Management salaries and consulting fees in the six months ended September 30, 2011 were $472,168 compared to $542,131 incurred in the 2010 six-month period. Total non-cash compensation expense due to the recognition of costs related to stock options was $98,651 compared to $99,210 in the six months ended September 30, 2010. Management salaries and consulting fees during the quarter decreased due to lower consulting fees and the capitalization of engineering staff salaries as part of construction in progress. General and administrative costs increased by $26,679 over the prior year’s six-month period. Legal and audit fees for the period were $141,000 compared to $183,821. These costs decreased due to the capitalization of costs related to legal filings surrounding the financing activities to fund the construction in progress. Travel and accommodation costs during the six months ended September 30, 2011 were $93,261 compared to $69,293 expended on travel in the prior year’s comparable quarter. The increase in travel and entertainment cost is due primarily to travel costs incurred associated with the increased corporate activity.

Interest expense, net of capitalized interest, was $85,602 in the six months ended September 30, 2011 compared to $873 in the same period in the prior year. This increase is due to the interest incurred on the promissory and convertible notes issued to reduce the potential future obligations under the royalty and the debt offering completed in July 2011.

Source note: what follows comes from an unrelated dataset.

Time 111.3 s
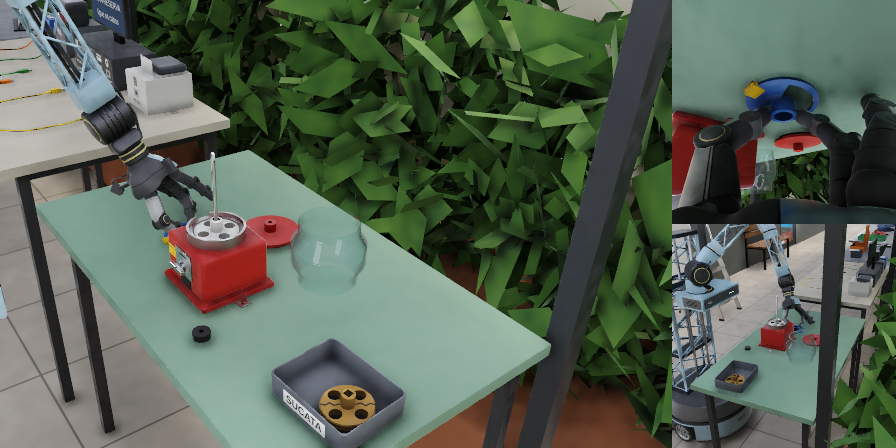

Liquidity and Capital Resources

Our principal source of liquidity is cash raised by way of sale of common stock from treasury and other equity instruments, debt instruments or forms of securities.

Going Concern

The audit opinion for our financial statements for the fiscal year ended March 31, 2011 includes a going concern qualification. During the quarter ended June 30, 2011, we were successful in raising a net of $9,869,741 in cash from financing activities, and in the quarter ended September 30, 2011, we added an additional $3,169,514 in cash from a debt financing and currently as of September 30, 2011, had cash on hand of $2,716,799. These funds are earmarked to complete the construction of our Borealis Oxide Heap Leach Project and the Adsorption, Desorption, Recovery Plant (the “ADR”). There can be no assurance that we will achieve profitability or positive cash flow. Additional financing will be required to complete the ADR plant and fund working capital until cash from sales of gold begins to flow to the Company. Management is conducting negotiations with multiple parties to obtain the needed financing. If possible future revenues do not result in positive cash flow, and management is unable to raise additional capital, we will not be able to meet our obligations and may have to suspend or cease operations. No assurance can be given that we will be successful in achieving profitability, generating positive cash flow or raising additional capital through placements of debt or equity. We have an accumulated deficit of $39,338,723 as at September 30, 2011, ($37,950,801 as at March 31, 2011), and without positive operating cash flow or additional financing, we do not have sufficient cash on hand to fund normal operations for the next twelve months. These conditions raise substantial doubt about our ability to continue as a going concern. The accompanying consolidated financial statements do not include any adjustments related to the recoverability and classification of assets or the amounts and classifications of liabilities that might be necessary should we be unable to continue as a going concern.

Royalty Obligations

On August 22, 2008, we entered into a 12-month option agreement, at a cost of $250,000, to amend the Borealis Property mining lease. If exercised, the net smelter return royalty rate would be fixed at 5%, versus the then current uncapped variable rate. Payment upon exercise was $1,750,000 in cash, 7,726,250 shares of our common stock (subject to obtaining approval from the TSX) and a three-year, $1,909,500 note payable bearing interest at 5% per annum. The option period could be, and was, extended for an additional six months for a payment of $125,000 that was settled through the issuance of shares of our common stock. On February 12, 2010, we entered into an agreement to extend the option agreement from February 22, 2010 until August 22, 2010, including an extension of the condemnation period from August 22, 2010 to August 22, 2011. As consideration for entering into the agreement, we agreed to pay $150,000 to Richard J. Cavell TTTEE F/T Richard J. Cavell Trust dated 02/23/1994 (which we refer to as the Cavell Trust), Hardrock Mining Company and John W. Whitney (the “Lessors”) comprised of cash in the amount of $25,000 and shares of our common stock equal to $125,000, calculated based on eighty percent of the average five day closing price immediately prior to the payment date. On August 11, 2010, the option was extended until February 22, 2011 for a cash payment of $150,000.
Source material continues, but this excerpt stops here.